Vaijon laughed out loud, and Bahzell shook his head as Tellian looked at him guilelessly.

"If it happened as how I was Wakūo -- or even as how you were Wakūo, come to that -- I might be thinking as how you had a point. But as I'm not, and no more are you, and seeing as it happens I'm more than a mite in agreement with her, I'm afraid as how I'll be otherwise occupied at the moment. Probably counting the knotholes in Walsharno's stall. Or something nigh as important as that, leastwise."

"Traitor!"

< Prudent! > Walsharno countered with a silent equine laugh. < A lot more prudent than I ever would have expected out of you, as a matter of fact, Brother! >

"Now, that's no way for a Sothōii baron to be carrying on," Bahzell chided. "In fact --"

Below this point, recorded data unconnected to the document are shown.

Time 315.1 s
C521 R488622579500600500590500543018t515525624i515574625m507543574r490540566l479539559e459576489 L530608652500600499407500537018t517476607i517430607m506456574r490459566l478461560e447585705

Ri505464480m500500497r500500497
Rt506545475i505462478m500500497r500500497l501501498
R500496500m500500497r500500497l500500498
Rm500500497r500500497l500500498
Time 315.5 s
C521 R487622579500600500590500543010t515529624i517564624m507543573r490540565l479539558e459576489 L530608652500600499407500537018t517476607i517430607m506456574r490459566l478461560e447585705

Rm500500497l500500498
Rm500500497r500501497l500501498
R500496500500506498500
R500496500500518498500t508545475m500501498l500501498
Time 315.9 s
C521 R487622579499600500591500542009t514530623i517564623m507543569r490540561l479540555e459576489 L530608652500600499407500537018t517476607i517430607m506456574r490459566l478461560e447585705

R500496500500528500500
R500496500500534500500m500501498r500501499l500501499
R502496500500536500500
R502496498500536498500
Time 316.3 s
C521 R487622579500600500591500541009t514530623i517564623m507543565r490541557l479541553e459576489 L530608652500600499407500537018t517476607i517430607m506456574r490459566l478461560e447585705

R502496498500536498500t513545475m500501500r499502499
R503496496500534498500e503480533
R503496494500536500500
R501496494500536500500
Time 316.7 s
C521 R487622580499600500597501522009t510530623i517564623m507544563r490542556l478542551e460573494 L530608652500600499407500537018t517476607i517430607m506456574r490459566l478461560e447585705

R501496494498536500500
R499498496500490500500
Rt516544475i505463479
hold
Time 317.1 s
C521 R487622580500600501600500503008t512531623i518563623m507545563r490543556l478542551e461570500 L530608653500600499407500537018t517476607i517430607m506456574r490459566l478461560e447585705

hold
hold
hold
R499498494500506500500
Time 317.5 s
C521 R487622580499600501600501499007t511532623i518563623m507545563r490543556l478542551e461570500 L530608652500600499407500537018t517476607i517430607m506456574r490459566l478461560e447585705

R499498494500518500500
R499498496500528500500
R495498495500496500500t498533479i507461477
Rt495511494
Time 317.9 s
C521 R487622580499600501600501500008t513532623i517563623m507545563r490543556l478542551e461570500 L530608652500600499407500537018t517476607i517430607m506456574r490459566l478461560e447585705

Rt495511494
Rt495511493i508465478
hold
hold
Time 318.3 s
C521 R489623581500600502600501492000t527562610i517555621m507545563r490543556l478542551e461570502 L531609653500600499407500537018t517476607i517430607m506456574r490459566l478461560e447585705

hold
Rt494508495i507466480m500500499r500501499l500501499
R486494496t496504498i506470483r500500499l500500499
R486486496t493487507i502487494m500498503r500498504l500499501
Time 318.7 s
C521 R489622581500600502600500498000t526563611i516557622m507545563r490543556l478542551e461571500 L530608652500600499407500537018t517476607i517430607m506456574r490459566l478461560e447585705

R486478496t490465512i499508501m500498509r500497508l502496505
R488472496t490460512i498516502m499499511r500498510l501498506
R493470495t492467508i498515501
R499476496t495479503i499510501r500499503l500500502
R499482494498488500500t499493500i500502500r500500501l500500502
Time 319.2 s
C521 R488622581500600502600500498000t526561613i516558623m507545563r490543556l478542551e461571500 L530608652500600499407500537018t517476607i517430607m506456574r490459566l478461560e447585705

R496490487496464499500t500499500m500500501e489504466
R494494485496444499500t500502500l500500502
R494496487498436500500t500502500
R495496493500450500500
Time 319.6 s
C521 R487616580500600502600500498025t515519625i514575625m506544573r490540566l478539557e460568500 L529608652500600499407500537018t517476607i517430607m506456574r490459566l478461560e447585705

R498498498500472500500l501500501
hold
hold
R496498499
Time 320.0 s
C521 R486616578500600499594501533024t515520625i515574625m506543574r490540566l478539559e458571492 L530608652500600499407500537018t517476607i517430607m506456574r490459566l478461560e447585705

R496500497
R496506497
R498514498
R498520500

He broke off as the chamber door opened to admit the two men for whom they'd been waiting.

Sir Jerhas Macebearer, Lord Warden of Amber Grass, was in his mid-sixties, white-haired, blue-eyed, and richly dressed, with a luxurious mustache that drooped almost to his chin. He'd never been of more than average height for a Sothōii, and he'd grown slightly stooped with age, but his stride was still firm and powerful, despite the polished ebony cane in his right hand. His shirt was of the finest, snow-white linen, with its full sleeves gathered into embroidered wristbands; his tabard-like tunic was even more richly embroidered, as befitted the Kingdom of the Sothōii's Prime Councilor; and the intricately worked golden chain of his office flickered with brilliant reflections about his neck. The plain leather scabbard of the businesslike dagger sheathed at his left hip should have struck a jarring note, but instead, it simply looked inevitable.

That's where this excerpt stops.